TMC
05-09-2022, 04:01 AM
In particular, about Brooklyn and the Italian Americans who live there? I've personally never had the chance to visit Brooklyn but this is what somebody said on the old Jump the Shark (https://web.archive.org/web/20061031122842/http://www.jumptheshark.com/w/whostheboss.htm) website:
The show really jumped the shark when Tony adopted the I'm-too-good-cause-I-live-in-the-suburbs routine. I'm originally from Brooklyn and what always pissed me off about the show was the characterization of both Brooklyn and Italians. It was such obviously Hollywood slanted writing. To someone anywhere else in the country watching WTB, Brooklyn Italians are boorish, loud, stupid, ignorant, overdramatic, vindictive, poor slobs. Not to be over sensitive, but it's such a bull **** stereotype.
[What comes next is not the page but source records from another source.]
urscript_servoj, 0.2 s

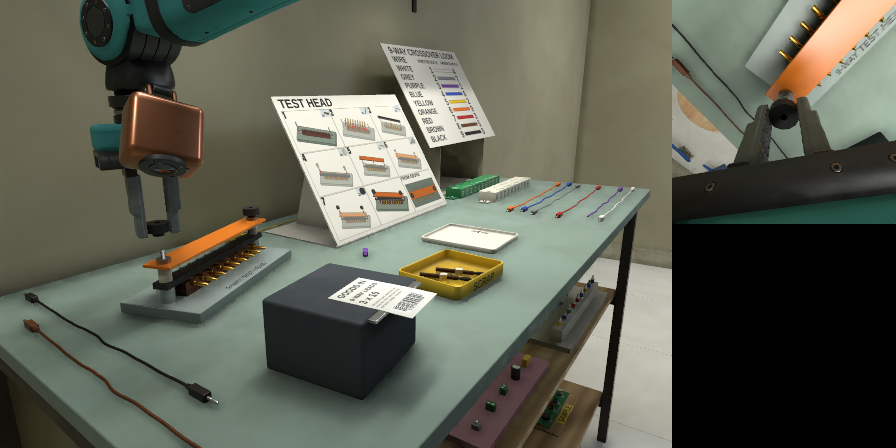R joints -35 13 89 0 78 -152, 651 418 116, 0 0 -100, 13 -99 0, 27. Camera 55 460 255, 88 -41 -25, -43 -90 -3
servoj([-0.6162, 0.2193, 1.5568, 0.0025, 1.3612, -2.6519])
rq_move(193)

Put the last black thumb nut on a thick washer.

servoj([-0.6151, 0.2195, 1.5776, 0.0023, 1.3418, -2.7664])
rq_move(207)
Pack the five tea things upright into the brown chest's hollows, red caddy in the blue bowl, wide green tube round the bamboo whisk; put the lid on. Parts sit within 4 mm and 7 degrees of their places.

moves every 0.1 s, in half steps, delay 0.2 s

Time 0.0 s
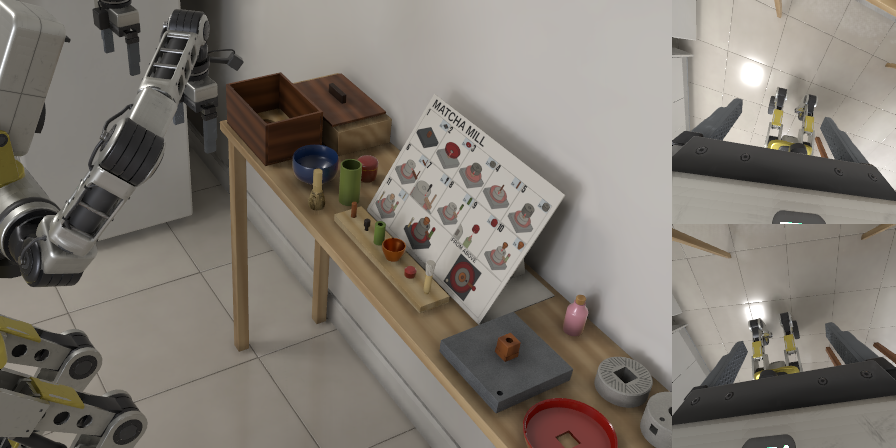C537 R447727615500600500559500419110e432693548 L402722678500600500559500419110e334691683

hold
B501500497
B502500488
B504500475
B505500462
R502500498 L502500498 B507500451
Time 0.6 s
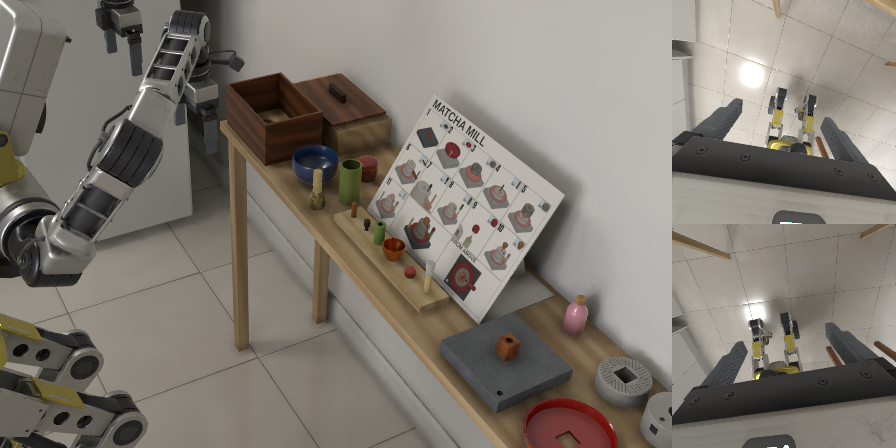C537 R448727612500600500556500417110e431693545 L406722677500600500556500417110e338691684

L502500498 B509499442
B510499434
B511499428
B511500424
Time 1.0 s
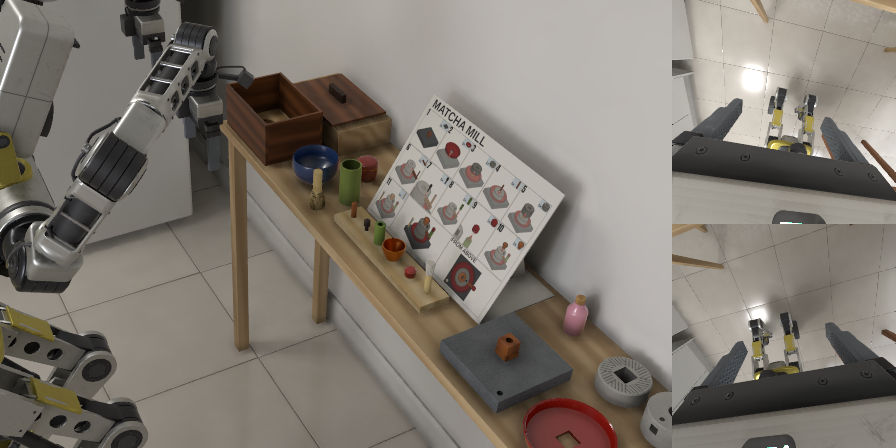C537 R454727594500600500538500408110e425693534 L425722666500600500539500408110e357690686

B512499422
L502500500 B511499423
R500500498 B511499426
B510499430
Yeah, Samantha was sooo disadvantaged living in Brooklyn, she was poor and got into fights everyday. Tony was a looser going nowhere. Suddenly, when they got to Connecticut, everything was rosy. Sam and Tony both turned their lives around, thanks to this idyllic environment. There was never any mention of the ills that often accompany an affluent suburb like Fairfield County, Ct., such as drug use and other temptations. As long as they were out of Brooklyn, it was blue skies. The Brooklyn I know is one of home ownership, upward mobility, private and top public schools. The people I know in Brooklyn are not poor, they don't get mugged every day and don't hang out the window on a fire escape, because the majority of Brooklyn Italians live in their own homes and no, they don't drive broken down vans. Italians have come a long way since the first immigrants in the early 1900's. They no longer live in tenements and their neighborhoods are among the safest in Brooklyn. Ey-Oh-Oh-Ey Tony did Brooklyn and Italians a huge disservice. We're not all bufoons like him.
Ironically, Tony Danza and Alyssa Milano actually are from Brooklyn in real life. So there is a big sense of authenticity with their characters.
The Al character (as played by William Gallo) is really the only character that I can think of off the top of my head, that clearly fits the description of an over-the-top stereotype or caricature of what people likely think that most Italian men from the East Coast act like. Al I suppose, strikes me as a more ignorant version of The Fonz on Happy Days or a sanitized version of Andrew "Dice" Clay's stand-up persona.
Even Mrs. Rossini's character, despite being presented as a surrogate mother figure to Tony can easily come across as brash and loud.
The show really jumped the shark when Tony adopted the I'm-too-good-cause-I-live-in-the-suburbs routine. I'm originally from Brooklyn and what always pissed me off about the show was the characterization of both Brooklyn and Italians. It was such obviously Hollywood slanted writing. To someone anywhere else in the country watching WTB, Brooklyn Italians are boorish, loud, stupid, ignorant, overdramatic, vindictive, poor slobs. Not to be over sensitive, but it's such a bull **** stereotype. Yeah, Samantha was sooo disadvantaged living in Brooklyn, she was poor and got into fights everyday. Tony was a looser going nowhere. Suddenly, when they got to Connecticut, everything was rosy. Sam and Tony both turned their lives around, thanks to this idyllic environment. There was never any mention of the ills that often accompany an affluent suburb like Fairfield County, Ct., such as drug use and other temptations. As long as they were out of Brooklyn, it was blue skies. The Brooklyn I know is one of home ownership, upward mobility, private and top public schools. The people I know in Brooklyn are not poor, they don't get mugged every day and don't hang out the window on a fire escape, because the majority of Brooklyn Italians live in their own homes and no, they don't drive broken down vans. Italians have come a long way since the first immigrants in the early 1900's. They no longer live in tenements and their neighborhoods are among the safest in Brooklyn. Ey-Oh-Oh-Ey Tony did Brooklyn and Italians a huge disservice. We're not all bufoons like him.
Ironically, Tony Danza and Alyssa Milano actually are from Brooklyn in real life. So there is a big sense of authenticity with their characters.
The Al character (as played by William Gallo) is really the only character that I can think of off the top of my head, that clearly fits the description of an over-the-top stereotype or caricature of what people likely think that most Italian men from the East Coast act like. Al I suppose, strikes me as a more ignorant version of The Fonz on Happy Days or a sanitized version of Andrew "Dice" Clay's stand-up persona.
Even Mrs. Rossini's character, despite being presented as a surrogate mother figure to Tony can easily come across as brash and loud.